Compressive Hermite interpolation: sparse, high-dimensional approximation from gradient-augmented measurements

TL;DR

This paper extends sparse polynomial approximation methods to include gradient measurements, demonstrating improved error bounds and reduced dimensionality effects, supported by numerical experiments.

Contribution

It introduces a gradient-augmented approach to polynomial approximation, achieving stronger error bounds with similar sample complexity, reducing the curse of dimensionality.

Findings

Gradient-augmented measurements improve approximation error bounds.

Sample complexity remains algebraic in sparsity and logarithmic in dimension.

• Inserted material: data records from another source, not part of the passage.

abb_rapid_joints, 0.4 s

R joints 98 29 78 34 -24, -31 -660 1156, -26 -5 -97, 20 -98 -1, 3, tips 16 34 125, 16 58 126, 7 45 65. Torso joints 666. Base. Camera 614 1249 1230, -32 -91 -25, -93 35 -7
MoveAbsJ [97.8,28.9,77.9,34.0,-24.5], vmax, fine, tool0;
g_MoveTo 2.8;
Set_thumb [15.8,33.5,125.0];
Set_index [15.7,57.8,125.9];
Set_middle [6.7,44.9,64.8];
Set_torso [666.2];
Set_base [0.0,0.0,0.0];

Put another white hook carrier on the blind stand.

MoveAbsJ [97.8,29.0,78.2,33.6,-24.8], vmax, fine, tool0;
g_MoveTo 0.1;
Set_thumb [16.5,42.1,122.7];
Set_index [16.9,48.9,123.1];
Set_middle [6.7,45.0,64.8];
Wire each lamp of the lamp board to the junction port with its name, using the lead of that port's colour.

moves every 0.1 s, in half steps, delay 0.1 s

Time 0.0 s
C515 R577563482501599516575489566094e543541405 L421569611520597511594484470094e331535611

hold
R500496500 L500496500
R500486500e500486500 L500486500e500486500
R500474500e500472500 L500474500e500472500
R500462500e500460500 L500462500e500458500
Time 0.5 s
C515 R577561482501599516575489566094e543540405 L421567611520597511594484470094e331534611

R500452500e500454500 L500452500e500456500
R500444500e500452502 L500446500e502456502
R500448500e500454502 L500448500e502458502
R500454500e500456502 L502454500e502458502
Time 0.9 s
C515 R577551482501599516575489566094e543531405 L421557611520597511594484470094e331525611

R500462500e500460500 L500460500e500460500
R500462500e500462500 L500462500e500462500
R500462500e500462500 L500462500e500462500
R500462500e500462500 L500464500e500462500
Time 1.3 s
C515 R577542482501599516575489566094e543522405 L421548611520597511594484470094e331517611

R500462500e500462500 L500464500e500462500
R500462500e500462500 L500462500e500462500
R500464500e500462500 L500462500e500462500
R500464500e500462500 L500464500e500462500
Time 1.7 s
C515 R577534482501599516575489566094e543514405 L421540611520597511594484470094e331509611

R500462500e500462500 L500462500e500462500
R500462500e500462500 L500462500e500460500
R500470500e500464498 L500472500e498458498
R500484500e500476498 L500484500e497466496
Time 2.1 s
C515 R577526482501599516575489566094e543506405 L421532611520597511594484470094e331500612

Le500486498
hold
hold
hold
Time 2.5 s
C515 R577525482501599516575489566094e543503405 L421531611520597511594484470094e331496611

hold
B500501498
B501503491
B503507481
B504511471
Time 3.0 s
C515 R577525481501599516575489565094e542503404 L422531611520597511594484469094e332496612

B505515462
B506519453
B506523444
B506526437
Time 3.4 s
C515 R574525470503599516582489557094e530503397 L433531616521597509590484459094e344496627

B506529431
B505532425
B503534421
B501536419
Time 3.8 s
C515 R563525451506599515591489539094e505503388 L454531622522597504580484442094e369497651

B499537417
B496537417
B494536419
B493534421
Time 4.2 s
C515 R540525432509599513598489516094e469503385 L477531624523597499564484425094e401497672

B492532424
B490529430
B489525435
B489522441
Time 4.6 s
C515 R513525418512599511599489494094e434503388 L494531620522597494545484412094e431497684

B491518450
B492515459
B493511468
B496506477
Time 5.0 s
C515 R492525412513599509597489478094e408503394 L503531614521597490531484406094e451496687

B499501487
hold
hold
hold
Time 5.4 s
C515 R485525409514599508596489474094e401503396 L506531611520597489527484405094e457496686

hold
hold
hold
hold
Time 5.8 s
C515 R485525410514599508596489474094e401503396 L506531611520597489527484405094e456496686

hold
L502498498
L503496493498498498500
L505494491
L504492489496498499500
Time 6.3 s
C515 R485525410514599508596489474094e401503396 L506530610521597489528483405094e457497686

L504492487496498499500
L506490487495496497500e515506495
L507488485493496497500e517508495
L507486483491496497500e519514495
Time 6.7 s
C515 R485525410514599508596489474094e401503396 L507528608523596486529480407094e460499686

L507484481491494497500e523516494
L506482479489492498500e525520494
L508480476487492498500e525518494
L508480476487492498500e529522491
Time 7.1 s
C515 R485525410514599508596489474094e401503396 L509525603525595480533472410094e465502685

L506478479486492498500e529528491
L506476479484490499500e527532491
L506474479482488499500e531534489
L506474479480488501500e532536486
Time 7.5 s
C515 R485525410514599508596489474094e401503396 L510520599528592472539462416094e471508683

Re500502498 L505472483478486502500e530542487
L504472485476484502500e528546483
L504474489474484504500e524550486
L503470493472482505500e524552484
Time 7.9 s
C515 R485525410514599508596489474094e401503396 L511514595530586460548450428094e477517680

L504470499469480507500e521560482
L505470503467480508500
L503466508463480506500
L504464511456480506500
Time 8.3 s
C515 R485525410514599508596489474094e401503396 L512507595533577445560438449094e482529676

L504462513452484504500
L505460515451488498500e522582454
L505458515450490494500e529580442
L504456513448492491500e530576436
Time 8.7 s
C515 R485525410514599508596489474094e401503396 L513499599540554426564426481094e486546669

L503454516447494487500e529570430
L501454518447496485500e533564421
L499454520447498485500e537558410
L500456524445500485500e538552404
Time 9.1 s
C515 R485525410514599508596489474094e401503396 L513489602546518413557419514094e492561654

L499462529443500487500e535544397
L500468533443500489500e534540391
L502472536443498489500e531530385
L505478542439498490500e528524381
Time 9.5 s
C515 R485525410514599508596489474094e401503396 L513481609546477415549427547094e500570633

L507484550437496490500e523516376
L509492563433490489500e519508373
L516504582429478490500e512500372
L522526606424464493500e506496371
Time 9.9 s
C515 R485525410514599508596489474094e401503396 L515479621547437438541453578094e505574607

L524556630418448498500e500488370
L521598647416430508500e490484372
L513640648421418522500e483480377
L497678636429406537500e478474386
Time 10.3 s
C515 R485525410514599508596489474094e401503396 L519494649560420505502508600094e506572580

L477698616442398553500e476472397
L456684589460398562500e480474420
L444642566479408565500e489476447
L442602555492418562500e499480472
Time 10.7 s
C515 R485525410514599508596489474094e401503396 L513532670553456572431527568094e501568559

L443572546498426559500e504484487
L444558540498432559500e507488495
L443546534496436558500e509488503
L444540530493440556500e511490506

Numerical experiments confirm the benefits of gradient information.

Abstract

We consider the sparse polynomial approximation of a multivariate function on a tensor product domain from samples of both the function and its gradient. When only function samples are prescribed, weighted $\ell^1$ minimization has recently been shown to be an effective procedure for computing such approximations. We extend this work to the gradient-augmented case. Our main results show that for the same asymptotic sample complexity, gradient-augmented measurements achieve an approximation error bound in a stronger Sobolev norm, as opposed to the $L^2$-norm in the unaugmented case. For Chebyshev and Legendre polynomial approximations, this sample complexity estimate is algebraic in the sparsity $s$ and at most logarithmic in the dimension $d$, thus mitigating the curse of dimensionality to a substantial extent. We also present several experiments numerically illustrating the benefits of gradient information over an equivalent number of function samples only.